Ce sont des traits que les humains partagent avec d’autres espèces de primates et de non primates. Pour rendre compte des origines de la dominance cérébrale du langage, il existe deux grands types de théories.

La théorie motrice de l’évolution du langage postule que la parole a évolué à partir d’un langage manuel préexistant, géré par un contrôle asymétrique des gestes et de la musculature pharyngée. Ce qui peut avoir mené à la latéralisation de la parole et du langage.

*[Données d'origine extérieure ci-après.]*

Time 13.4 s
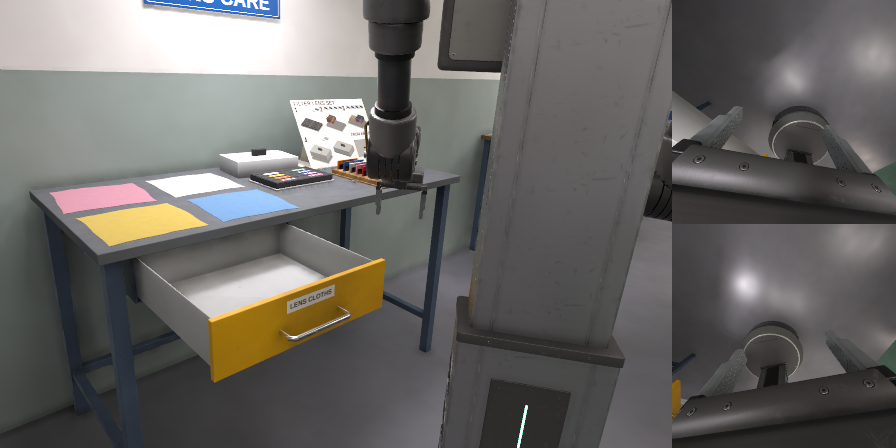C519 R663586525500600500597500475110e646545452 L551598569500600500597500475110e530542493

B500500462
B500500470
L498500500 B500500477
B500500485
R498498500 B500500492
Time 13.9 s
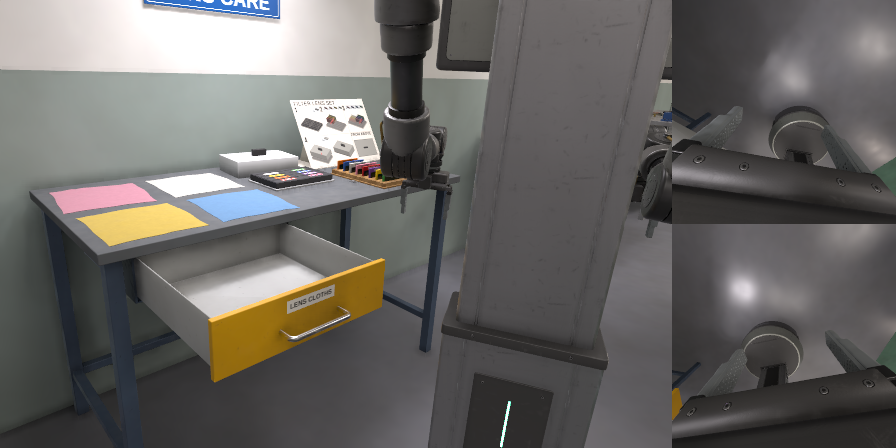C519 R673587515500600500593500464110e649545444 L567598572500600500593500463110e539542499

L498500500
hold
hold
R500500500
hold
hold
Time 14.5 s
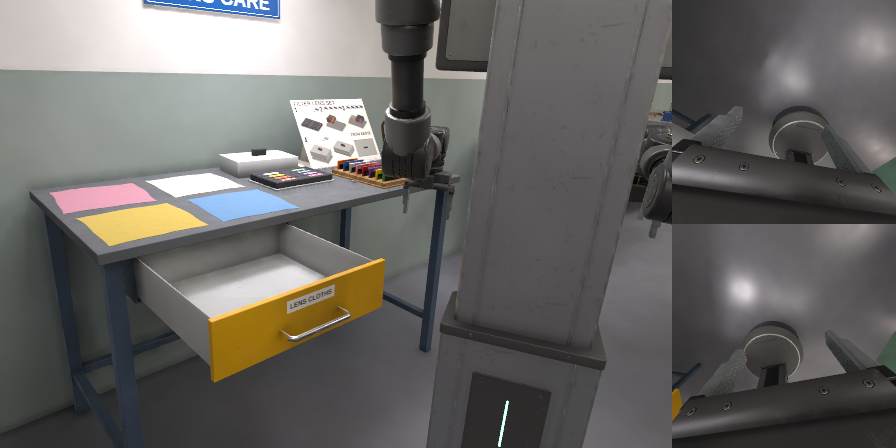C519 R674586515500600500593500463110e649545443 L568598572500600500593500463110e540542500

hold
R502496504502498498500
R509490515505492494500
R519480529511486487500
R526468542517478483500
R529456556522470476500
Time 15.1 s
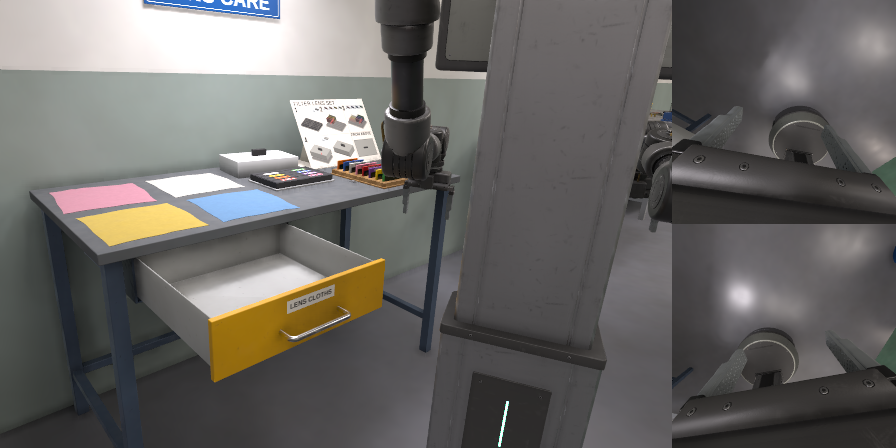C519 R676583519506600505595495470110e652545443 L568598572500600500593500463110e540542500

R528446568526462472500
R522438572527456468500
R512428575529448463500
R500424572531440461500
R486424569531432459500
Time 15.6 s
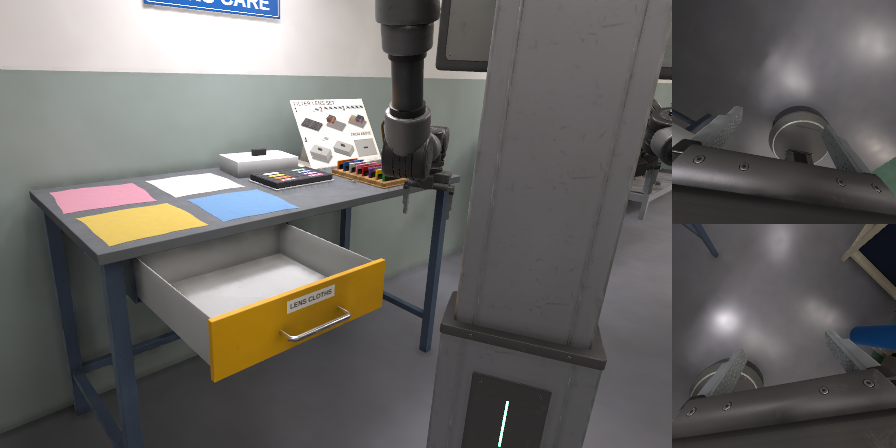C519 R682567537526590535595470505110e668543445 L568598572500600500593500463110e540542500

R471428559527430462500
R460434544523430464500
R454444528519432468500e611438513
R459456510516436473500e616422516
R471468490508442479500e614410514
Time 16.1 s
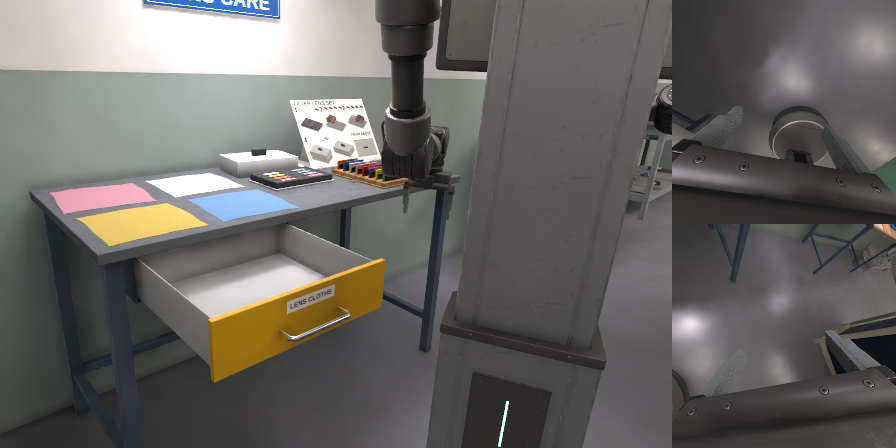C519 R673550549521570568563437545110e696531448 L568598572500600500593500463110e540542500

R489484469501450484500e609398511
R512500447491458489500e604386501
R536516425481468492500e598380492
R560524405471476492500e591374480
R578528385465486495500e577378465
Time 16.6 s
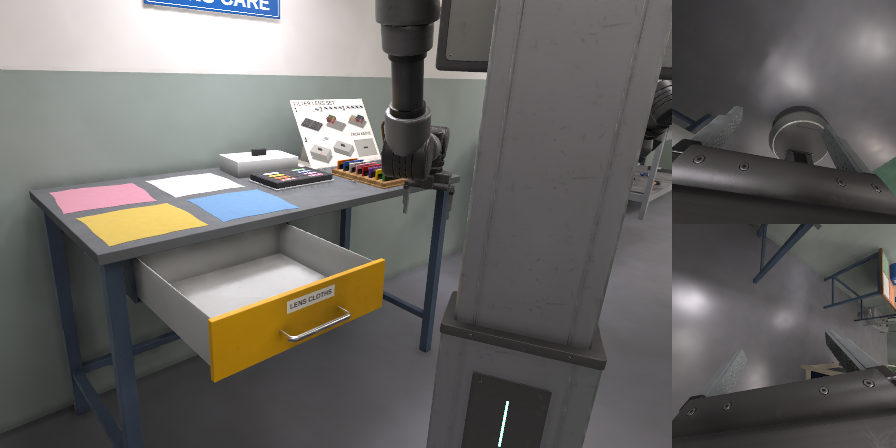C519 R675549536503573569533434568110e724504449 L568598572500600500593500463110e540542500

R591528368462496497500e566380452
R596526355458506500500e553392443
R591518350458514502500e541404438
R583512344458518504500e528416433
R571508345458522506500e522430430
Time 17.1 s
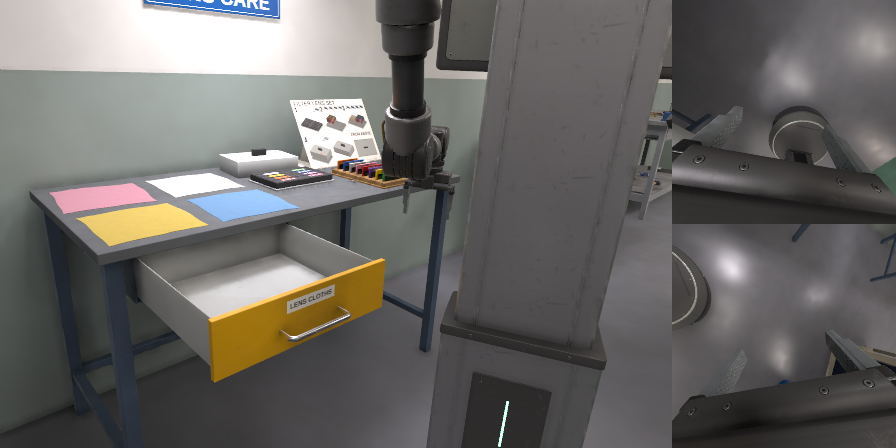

À l’inverse, si l’audition et la vocalisation ont précédé l’asymétrie motrice dans l’évolution, la vocalisation s’est graduellement alignée à la gestuelle pour parvenir à une latéralisation des fonctions motrices et des fonctions du langage (de manière prépondérante à gauche).

Pour savoir lequel de ces scénarios peut rendre compte de l’asymétrie du langage, une étude a été réalisée, signée Anne-Lise Giraud, Benjamin Morillon et coll. (de l’Inserm Paris, avec des collaborations de Lausanne et de New York). Les auteurs ont cherché à faire la part des choses, à l’aide d’enregistrements simultanés par IRM fonctionnelle et EEG. Les enregistrements ont été réalisés chez 16 humains volontaires, droitiers (hémisphère dominant à gauche et aire du langage à gauche) au repos et alors qu’ils regardent un film (activité cérébrale évoquée).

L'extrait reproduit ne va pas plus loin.